This November is a layoff season. As pink slips ripple through Silicon Valley to over 120,000 workers following overexuberant hiring, it is a time for both sadness and reflection.

At the end of this chapter in Big Tech, it is time for a reality check. As supply chain leaders face heightened demand uncertainty and extreme supply chain disruption, the answer will not come from Silicon Valley. The curtain for digital transformation from Silicon Valley is closing. There is a need for a heart-to-heart discussion.

Definition of a Heart-to-Heart Discussion: (adjective) An openly straightforward discussion without reserve or secretiveness.

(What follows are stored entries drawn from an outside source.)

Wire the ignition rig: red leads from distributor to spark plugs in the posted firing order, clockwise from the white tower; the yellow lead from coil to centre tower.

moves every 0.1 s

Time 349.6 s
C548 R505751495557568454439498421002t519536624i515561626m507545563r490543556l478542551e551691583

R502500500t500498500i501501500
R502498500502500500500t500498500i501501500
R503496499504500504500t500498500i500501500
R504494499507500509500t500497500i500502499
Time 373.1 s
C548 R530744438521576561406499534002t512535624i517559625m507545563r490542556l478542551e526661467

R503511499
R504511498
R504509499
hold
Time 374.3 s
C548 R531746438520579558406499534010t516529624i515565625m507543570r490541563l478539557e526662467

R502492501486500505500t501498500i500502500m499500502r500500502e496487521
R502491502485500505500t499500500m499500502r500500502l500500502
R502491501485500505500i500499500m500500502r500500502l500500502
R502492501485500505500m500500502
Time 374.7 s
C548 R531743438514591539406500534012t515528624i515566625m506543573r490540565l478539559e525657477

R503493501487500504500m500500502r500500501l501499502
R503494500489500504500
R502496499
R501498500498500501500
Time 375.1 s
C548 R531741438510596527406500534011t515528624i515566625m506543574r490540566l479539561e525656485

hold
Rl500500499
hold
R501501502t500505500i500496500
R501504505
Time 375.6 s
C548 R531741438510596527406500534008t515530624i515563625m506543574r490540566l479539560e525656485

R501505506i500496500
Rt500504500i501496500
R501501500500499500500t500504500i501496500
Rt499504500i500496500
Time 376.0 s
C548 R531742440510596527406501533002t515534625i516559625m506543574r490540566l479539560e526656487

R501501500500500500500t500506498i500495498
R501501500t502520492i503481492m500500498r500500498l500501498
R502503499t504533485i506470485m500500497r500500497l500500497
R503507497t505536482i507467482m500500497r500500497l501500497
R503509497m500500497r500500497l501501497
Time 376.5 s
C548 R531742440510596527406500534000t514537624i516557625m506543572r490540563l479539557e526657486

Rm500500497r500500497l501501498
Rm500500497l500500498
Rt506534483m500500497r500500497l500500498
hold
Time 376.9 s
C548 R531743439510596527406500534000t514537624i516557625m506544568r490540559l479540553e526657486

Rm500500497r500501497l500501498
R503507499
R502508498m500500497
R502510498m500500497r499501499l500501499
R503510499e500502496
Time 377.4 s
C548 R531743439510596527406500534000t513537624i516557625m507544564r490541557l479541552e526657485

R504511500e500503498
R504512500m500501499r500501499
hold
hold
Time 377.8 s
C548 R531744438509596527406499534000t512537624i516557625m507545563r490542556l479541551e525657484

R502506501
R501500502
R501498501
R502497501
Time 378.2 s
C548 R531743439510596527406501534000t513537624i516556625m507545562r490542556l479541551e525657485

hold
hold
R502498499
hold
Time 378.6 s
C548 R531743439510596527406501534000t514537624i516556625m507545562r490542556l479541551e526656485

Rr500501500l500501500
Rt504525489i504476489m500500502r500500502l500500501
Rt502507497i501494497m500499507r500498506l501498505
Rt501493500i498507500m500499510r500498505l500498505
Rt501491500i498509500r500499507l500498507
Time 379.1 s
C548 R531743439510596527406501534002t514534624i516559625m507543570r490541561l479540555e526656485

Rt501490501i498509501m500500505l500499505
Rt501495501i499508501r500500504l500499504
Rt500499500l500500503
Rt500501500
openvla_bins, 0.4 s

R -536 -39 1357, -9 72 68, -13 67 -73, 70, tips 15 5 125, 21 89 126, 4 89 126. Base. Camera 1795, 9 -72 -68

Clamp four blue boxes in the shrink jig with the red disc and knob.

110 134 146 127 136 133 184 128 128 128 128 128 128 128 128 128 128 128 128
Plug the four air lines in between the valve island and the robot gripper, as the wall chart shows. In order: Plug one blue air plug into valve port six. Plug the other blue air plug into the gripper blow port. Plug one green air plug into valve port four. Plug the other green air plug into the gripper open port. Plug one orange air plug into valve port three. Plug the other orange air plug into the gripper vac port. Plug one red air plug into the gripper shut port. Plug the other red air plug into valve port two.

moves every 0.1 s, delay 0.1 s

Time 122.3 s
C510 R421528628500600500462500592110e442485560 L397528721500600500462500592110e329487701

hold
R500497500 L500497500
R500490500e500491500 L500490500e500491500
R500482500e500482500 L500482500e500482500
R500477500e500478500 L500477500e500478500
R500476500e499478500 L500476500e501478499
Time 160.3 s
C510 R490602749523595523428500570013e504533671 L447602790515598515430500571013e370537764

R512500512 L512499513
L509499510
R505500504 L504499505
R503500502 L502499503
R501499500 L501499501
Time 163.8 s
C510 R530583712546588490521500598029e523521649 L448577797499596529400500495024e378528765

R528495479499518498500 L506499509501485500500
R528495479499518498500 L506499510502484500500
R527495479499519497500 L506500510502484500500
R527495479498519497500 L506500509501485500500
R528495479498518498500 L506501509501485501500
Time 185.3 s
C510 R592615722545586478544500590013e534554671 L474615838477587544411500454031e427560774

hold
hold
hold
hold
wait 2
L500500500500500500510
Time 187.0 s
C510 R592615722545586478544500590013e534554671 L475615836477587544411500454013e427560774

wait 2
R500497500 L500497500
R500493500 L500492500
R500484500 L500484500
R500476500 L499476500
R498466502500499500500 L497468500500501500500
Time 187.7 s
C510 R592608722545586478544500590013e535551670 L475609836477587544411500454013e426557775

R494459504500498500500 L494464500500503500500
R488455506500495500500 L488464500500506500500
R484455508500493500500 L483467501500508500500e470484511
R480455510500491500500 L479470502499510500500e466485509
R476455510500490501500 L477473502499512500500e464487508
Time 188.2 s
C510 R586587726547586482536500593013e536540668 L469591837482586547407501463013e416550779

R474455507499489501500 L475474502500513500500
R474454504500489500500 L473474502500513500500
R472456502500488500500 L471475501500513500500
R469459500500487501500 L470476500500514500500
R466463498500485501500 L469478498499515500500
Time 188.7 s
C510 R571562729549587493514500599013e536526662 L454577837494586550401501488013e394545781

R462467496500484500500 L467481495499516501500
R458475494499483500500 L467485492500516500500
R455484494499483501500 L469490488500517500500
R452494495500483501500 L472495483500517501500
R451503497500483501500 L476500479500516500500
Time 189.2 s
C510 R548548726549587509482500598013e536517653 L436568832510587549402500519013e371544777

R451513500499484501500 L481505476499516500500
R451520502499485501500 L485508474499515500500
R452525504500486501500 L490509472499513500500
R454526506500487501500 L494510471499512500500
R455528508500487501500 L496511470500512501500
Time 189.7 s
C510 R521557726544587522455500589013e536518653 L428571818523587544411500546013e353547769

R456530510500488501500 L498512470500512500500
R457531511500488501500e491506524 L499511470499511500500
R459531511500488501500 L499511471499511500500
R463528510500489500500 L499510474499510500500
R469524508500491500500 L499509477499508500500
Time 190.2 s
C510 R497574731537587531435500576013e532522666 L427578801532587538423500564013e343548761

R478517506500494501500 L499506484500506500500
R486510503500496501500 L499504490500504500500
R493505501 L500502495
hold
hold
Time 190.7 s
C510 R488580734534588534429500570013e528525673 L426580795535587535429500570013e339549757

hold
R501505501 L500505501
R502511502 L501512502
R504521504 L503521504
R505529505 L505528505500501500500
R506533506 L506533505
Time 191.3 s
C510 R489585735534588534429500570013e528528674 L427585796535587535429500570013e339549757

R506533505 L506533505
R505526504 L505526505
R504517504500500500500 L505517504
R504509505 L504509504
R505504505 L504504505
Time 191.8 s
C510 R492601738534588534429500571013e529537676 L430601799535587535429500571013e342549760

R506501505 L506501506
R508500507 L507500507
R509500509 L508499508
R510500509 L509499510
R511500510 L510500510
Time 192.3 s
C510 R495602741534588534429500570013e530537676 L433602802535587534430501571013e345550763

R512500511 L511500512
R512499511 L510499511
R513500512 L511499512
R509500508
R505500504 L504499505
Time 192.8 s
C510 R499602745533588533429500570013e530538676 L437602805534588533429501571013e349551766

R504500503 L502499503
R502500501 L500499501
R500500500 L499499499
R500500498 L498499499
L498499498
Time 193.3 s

Demand levels still exceed pre-pandemic levels. Inflation levels are the highest in forty years, and a recession is in the mirror. Big Tech innovation did little to improve supply chains, but the implications of these layoffs loom large, adding another layer to the current disruption.

Learning From the Past

The news takes me back to the 2002 market downturn and the market correction with the failure of B2B players and the impact on the supply chain. Players like Cisco Systems rode the wave of selling high-end servers and did not shut down production soon enough. Here is a quote from the time:

On Tuesday, the network-equipment giant provided the grisly details behind its astonishing $2.25 billion inventory write-off in the third quarter, essentially admitting that it too was caught up in the Internet hype that, at its peak, gave the company the highest market capitalization in Wall Street history. Said Needham & Co. analyst Tad LaFountain. “As a result of what has transpired, network equipment management might consider looking beyond the car in front of them as they speed down the information superhighway.”

Wall Street Journal

Back then, the wicked combination of the dot-com implosion and the deteriorating economic conditions in the United States and abroad finally caught up with the world’s largest data networking equipment maker, causing sales to decline at an astonishing rate and leaving Cisco with billions of dollars in equipment and materials that it couldn’t sell and the infamous $2.25 B write-off.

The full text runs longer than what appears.